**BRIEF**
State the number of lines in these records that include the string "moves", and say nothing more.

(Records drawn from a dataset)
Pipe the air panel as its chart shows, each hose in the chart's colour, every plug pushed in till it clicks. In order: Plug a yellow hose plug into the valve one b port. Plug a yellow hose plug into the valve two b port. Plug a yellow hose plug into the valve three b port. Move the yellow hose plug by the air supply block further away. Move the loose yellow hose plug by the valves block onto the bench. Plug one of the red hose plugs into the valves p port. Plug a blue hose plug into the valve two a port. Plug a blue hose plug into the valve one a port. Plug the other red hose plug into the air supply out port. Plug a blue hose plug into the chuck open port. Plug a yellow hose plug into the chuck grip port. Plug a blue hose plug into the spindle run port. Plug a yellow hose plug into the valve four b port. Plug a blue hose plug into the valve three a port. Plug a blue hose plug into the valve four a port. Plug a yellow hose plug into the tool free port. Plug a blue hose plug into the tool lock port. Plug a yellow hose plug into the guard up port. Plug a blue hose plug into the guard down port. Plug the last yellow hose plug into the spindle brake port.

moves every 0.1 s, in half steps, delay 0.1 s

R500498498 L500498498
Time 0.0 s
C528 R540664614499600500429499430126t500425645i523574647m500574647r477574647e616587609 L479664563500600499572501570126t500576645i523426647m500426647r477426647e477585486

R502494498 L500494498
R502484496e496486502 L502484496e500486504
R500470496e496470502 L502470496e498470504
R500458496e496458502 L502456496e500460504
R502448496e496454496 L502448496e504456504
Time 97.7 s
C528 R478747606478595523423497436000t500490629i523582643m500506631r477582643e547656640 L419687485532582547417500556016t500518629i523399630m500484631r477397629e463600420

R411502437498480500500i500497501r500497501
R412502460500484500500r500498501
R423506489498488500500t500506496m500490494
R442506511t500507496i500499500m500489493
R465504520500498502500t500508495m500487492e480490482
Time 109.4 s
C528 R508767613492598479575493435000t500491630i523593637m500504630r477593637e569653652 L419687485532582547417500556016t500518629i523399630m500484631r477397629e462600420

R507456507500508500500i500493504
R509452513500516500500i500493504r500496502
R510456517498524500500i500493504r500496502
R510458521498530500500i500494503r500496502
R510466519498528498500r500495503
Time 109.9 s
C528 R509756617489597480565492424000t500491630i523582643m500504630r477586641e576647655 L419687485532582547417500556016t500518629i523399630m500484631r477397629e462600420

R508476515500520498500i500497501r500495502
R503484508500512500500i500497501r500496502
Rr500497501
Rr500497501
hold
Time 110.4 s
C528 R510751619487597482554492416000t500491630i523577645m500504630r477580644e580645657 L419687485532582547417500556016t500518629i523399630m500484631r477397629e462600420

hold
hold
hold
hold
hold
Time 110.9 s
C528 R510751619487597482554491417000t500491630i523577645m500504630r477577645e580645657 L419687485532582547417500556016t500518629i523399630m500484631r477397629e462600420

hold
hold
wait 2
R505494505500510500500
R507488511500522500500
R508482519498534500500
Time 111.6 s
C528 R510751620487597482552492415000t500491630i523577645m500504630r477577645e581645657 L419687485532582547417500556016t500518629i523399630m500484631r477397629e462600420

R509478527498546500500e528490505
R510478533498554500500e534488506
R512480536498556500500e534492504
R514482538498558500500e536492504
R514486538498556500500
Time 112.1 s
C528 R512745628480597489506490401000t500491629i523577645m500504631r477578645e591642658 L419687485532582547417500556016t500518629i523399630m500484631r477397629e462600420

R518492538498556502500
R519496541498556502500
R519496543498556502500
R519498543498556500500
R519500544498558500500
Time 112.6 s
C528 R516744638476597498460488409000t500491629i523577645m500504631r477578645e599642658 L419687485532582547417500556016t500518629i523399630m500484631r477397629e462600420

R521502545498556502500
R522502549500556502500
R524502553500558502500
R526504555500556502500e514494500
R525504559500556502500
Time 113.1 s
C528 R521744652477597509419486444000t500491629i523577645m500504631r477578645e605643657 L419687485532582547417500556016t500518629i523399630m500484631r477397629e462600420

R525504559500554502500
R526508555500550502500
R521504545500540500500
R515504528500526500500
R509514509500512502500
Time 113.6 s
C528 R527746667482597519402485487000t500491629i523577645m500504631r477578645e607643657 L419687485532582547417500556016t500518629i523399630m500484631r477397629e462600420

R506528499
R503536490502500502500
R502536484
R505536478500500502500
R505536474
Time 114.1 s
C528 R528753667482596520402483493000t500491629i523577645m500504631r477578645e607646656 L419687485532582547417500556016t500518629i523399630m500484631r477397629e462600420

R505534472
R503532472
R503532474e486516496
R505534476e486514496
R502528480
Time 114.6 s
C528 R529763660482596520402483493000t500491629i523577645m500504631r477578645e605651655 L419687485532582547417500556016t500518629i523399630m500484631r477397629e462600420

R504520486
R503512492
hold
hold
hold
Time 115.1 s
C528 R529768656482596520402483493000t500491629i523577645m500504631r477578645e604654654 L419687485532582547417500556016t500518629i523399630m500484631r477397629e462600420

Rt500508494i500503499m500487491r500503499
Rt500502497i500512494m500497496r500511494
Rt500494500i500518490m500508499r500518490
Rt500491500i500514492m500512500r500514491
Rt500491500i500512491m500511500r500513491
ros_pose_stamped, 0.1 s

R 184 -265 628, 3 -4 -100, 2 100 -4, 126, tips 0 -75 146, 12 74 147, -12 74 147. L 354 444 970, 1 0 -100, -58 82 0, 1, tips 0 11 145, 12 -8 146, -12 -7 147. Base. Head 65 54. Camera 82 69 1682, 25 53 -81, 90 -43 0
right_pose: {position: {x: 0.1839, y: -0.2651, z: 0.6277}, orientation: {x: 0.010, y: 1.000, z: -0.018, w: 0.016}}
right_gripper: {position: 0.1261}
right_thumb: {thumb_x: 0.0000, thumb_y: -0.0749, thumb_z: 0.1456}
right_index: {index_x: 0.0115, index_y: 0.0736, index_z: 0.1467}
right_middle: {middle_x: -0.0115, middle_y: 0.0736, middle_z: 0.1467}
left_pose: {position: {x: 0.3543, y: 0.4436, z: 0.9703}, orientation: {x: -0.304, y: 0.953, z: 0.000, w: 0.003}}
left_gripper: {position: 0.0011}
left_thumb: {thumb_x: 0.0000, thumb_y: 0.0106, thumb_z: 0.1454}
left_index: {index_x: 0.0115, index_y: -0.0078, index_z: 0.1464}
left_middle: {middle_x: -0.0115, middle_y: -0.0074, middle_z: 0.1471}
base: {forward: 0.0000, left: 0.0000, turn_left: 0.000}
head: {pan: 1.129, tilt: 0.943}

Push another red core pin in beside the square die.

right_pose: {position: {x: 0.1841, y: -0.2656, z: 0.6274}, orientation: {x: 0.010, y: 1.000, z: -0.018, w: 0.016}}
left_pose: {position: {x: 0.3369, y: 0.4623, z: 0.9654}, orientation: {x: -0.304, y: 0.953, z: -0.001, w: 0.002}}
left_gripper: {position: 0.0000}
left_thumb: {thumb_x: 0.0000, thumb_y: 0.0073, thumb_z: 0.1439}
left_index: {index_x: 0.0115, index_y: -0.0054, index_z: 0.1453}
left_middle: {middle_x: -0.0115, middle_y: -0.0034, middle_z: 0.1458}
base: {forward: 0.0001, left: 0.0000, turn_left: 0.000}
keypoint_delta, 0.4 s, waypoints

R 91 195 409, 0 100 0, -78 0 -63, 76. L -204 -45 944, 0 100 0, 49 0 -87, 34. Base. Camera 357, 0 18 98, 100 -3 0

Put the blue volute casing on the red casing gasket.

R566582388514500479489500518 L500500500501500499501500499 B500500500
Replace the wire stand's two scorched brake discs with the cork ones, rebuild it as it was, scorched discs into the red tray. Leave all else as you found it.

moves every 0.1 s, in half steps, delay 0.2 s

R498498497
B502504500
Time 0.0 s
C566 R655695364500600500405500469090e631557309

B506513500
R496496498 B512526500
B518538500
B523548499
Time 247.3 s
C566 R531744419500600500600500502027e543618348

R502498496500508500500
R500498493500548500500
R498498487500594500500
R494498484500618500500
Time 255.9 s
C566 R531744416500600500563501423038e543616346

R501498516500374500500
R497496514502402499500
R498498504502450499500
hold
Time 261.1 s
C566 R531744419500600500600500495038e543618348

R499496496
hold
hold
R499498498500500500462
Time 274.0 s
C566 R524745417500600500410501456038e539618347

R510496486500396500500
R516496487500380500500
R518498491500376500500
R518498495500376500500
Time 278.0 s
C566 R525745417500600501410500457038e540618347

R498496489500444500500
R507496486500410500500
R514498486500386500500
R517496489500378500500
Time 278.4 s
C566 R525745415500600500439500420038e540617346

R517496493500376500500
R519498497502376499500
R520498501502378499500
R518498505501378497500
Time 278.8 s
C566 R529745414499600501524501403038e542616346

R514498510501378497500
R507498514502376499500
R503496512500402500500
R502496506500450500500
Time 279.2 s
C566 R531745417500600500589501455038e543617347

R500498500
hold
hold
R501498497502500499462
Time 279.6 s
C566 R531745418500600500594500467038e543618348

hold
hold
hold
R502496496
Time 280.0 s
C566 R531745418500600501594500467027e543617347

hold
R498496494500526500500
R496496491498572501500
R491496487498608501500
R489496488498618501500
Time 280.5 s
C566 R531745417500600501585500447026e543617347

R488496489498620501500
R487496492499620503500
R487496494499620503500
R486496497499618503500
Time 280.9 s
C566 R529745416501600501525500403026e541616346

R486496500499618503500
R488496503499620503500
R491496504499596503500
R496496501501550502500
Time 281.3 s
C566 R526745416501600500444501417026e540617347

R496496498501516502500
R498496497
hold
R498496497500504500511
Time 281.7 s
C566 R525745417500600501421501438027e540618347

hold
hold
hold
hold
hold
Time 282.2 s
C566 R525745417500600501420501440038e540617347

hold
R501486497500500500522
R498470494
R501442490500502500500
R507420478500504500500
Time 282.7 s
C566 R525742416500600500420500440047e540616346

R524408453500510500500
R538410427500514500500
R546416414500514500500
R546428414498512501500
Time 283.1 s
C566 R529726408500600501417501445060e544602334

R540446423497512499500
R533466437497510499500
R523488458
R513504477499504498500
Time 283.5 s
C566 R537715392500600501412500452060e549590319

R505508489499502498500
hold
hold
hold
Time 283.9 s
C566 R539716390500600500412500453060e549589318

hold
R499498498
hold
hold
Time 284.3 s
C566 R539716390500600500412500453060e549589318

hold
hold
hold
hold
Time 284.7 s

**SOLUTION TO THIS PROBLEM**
2